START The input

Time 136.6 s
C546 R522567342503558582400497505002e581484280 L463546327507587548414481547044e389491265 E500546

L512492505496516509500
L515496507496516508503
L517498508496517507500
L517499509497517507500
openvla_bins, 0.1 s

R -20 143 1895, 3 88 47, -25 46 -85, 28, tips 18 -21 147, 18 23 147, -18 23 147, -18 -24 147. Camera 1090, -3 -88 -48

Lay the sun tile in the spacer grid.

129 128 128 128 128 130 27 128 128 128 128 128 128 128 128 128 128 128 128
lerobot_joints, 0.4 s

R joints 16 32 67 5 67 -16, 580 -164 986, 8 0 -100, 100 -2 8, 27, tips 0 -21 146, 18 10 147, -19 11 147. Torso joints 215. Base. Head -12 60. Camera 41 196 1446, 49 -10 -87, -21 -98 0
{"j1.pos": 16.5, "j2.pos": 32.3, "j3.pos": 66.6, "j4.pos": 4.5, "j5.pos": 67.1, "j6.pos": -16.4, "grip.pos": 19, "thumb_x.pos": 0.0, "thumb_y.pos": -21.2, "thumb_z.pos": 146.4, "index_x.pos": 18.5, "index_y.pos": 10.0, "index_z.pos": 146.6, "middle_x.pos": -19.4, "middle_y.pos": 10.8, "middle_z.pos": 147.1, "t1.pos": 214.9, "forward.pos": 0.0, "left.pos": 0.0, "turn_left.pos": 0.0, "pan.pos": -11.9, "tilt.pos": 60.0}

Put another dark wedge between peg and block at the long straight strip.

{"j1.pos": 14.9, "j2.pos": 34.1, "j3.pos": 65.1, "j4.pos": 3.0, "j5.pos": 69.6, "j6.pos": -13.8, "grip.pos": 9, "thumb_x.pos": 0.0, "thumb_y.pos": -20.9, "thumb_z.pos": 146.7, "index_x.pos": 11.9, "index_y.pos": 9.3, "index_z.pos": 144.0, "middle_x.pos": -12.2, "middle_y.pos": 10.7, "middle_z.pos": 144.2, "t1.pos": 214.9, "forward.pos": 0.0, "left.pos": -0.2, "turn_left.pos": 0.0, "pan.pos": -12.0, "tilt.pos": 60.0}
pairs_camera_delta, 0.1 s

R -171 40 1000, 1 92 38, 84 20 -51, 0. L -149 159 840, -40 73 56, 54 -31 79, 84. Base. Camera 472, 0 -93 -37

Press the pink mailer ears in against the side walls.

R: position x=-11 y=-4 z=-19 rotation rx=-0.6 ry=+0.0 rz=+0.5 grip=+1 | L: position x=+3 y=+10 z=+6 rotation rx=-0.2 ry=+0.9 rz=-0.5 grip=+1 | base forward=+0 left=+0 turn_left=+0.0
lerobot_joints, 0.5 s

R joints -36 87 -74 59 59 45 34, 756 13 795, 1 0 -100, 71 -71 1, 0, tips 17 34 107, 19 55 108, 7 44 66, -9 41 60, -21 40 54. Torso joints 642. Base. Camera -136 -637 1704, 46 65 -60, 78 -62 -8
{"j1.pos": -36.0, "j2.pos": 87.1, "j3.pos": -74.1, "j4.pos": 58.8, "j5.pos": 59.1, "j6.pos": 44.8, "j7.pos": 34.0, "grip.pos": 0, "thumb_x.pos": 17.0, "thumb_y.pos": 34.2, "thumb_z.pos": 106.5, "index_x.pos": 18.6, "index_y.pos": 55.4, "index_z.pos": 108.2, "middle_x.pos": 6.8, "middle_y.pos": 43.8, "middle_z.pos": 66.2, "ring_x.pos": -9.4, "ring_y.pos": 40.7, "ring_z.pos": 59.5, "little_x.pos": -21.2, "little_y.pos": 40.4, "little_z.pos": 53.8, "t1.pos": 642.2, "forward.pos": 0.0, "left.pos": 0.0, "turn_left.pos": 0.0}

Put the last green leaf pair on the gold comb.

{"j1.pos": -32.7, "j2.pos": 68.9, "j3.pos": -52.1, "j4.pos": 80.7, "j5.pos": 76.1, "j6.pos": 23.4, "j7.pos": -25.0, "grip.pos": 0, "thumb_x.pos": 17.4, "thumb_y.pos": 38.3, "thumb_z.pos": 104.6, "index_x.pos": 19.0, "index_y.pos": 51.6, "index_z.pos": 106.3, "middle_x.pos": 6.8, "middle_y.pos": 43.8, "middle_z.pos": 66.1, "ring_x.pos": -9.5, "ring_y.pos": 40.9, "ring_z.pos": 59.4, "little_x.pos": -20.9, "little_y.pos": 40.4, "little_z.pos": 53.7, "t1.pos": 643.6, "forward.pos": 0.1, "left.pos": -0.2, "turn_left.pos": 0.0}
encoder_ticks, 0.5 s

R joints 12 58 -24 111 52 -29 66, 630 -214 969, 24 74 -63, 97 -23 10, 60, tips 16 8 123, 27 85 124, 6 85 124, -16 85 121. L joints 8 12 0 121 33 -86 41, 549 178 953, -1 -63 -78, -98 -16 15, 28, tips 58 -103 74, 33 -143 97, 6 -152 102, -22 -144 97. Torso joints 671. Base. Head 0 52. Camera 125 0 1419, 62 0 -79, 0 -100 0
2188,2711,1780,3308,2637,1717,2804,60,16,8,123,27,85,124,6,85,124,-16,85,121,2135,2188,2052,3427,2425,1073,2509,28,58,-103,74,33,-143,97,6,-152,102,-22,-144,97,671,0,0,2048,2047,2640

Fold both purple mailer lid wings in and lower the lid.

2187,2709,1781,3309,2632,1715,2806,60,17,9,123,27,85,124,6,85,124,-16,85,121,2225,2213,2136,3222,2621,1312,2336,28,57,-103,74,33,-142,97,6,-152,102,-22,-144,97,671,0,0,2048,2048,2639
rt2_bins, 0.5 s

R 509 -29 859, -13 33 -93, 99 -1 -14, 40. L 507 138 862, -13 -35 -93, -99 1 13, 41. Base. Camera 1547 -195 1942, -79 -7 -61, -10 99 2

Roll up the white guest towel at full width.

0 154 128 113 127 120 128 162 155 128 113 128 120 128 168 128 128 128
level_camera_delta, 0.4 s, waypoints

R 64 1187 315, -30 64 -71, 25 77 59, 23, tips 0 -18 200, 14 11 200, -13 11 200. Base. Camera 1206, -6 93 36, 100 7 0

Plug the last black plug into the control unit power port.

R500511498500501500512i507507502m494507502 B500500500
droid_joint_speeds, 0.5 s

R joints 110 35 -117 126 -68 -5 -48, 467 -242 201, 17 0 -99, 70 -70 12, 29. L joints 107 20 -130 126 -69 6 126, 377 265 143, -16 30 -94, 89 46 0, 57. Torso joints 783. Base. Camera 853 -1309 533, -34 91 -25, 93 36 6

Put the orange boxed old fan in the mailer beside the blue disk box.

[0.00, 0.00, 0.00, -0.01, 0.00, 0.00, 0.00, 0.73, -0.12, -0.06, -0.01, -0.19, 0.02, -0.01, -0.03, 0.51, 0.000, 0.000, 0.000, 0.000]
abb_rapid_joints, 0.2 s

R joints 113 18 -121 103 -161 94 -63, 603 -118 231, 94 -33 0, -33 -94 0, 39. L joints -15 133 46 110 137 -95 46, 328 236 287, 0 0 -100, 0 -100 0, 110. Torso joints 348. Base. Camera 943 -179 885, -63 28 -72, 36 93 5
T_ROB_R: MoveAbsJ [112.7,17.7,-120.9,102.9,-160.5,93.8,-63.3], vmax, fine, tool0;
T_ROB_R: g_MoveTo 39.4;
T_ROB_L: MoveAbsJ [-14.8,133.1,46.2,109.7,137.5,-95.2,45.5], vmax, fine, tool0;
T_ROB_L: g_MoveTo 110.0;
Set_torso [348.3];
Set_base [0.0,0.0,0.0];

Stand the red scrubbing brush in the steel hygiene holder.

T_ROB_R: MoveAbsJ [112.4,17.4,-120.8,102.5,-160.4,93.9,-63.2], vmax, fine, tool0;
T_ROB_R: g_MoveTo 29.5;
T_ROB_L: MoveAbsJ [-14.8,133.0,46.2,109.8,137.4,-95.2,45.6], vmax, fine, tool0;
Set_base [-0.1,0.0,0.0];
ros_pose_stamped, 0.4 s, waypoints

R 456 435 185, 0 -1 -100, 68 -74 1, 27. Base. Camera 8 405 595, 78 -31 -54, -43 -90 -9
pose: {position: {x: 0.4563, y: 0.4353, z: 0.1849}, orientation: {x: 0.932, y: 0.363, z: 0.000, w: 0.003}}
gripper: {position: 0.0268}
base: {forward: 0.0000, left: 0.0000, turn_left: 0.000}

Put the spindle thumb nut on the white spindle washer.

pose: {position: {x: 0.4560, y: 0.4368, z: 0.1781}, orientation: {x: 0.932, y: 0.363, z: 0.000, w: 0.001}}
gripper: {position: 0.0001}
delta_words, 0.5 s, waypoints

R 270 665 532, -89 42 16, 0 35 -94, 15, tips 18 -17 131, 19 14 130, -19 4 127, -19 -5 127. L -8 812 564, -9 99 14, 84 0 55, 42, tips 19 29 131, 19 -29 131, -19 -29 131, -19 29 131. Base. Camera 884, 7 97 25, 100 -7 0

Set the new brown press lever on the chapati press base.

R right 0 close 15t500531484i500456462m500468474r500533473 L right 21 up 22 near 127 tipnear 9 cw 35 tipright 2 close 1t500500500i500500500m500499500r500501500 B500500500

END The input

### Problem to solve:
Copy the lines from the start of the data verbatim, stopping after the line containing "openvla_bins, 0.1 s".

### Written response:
Time 136.6 s
C546 R522567342503558582400497505002e581484280 L463546327507587548414481547044e389491265 E500546

L512492505496516509500
L515496507496516508503
L517498508496517507500
L517499509497517507500
openvla_bins, 0.1 s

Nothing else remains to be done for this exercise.